Superfisto had struck back hard and done the unthinkable. Ken responded not by firing Chief (I’m guessing he was brilliant, and a productive attorney), but by erecting a firewall which prevented Chief from entering the Camel Club.
#Yahoo chess online play software#
Superfisto did some Googling and ended up calling “Ken”-the boss Chief often mentioned-and told him his software specialist was spending most of his billable hours every day hanging out in a chess chat room. Chief was vulnerable too, having dropped plenty of hints in his unfiltered ramblings as to which law firm he worked at in Nevada. Although Superfisto appeared to be on the ropes, he had plenty of fight left. He was drifting in post-college life, and was desperate to join the Army. He’d asserted his dominance by playing rough, and Superfisto was stung. He was able to identify Superfisto's Army recruiter (he was in the process of enlisting) by info he'd revealed online.Ĭhief had quickly scored an effective one-two combination on his adversary.
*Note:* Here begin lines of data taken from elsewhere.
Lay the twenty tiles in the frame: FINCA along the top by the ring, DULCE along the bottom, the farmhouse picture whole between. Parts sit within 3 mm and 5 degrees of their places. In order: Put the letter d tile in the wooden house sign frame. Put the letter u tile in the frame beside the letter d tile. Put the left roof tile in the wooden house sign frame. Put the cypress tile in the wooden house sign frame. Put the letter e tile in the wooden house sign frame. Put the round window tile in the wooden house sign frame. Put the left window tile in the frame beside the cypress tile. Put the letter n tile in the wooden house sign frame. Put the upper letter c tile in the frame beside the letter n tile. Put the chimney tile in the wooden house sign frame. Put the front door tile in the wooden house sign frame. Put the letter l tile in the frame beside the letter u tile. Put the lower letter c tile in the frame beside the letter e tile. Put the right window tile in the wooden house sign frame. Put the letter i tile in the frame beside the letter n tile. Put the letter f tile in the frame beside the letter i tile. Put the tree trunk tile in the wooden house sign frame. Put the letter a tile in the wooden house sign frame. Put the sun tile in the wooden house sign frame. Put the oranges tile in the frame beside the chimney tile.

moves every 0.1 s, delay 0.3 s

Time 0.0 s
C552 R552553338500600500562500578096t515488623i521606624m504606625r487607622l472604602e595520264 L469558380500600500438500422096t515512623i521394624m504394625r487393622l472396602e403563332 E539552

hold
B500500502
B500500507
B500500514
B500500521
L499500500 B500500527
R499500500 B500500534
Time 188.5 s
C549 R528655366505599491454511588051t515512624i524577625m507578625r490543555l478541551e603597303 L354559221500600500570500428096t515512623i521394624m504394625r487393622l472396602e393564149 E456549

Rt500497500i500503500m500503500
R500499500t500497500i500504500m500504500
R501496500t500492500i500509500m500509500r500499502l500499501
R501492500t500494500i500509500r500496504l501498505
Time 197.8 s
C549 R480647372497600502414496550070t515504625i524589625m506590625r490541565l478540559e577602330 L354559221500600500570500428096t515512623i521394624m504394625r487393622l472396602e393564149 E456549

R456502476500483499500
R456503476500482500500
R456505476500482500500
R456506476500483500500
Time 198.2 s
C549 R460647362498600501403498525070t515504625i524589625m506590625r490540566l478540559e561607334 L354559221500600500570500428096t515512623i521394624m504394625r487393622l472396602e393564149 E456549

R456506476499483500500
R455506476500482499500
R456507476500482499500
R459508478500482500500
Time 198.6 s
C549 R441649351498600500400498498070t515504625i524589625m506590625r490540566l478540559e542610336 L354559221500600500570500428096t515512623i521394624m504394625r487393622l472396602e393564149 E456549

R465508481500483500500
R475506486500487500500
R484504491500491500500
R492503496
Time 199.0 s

He then called mom and spilled some good dirt on him. He’d mentioned several times that his mother was a professor at UC-Riverside, so Chief went to the school's website where all faculty members had photos posted and identified his mother by her obvious resemblance to Superfisto. Superfisto posted a number of photos of himself for all to admire, which turned out to be a key strategic error. They started looking for ways to hurt each other. Superfisto was very tight with Chief when I first started, but their friendship eventually went sour and things spiraled out of control, fuelled by their mutual egotism and combativeness. When I found out he was a recent college grad, working at Blockbuster and living with his mother, I blunted his assaults, dubbing him "Blockbuster boy," and then "Eddie Munster," owing to his widow's peak. Although I didn’t participate much in the chatting-I had no status-Superfisto attacked me when I did. Superfisto loved bragging about his good looks (unlike Chief, who claimed to be fat) and sexual and physical prowess. The other alpha male of Camel Club was the vain and egotistic “Superfisto,” a skilled chess player and avid chat room pugilist. Stuff like his wife getting busted for shoplifting, fights with his boss, and numerous sexual conquests. He was a novelist's dream, typing away like Jack Kerouac on Benzedrine, sharing details of his private life. Somehow Chief found time during his workday to type hundreds and hundreds of words in the chatroom. I always speculated that he learned to play this "jailhouse chess" at some juvie facility back in California in his teens but, despite his mediocrity at the game, he was still able to dominate Camel Club with the force of his personality. He was what chess players derisively call a “pawn pusher,” perhaps the lowest form of chess.
Before that, he was a juvenile delinquent, and then a touring musician.
The towering figure of the chatroom was known as "Chief." Chief, a colorful individual in his mid-40s, was a lawyer specializing in software issues. And then there was Smeg, a 35-year-old pizza delivery man who could only come to Camel Club from the library because a woman he used to have phone sex with-another Camel Club regular-had gotten some hackers to fry his home computer after their estrangement.
One person cleverly called himself "Dick Johnson," and claimed to listen to one song all day long-Journey’s "Oh Sherrie." Dick's shtick was to regularly claim, with faux outrage, that he’d just been sexually harassed by his male chess opponent, quoting something inappropriate the guy had allegedly said to him. Contrary to my expectations, the chat room more closely resembled a sixth grade playground.Ĭamel Club, like any social group, had both major players and fringe characters. I started with games in the Camel Club venue, which had a chat room where I assumed chess players would spend their time discussing such matters as fianchettos, the Sicilian Defense, and queen sacrifices. I got pretty good at chess by playing online via Yahoo.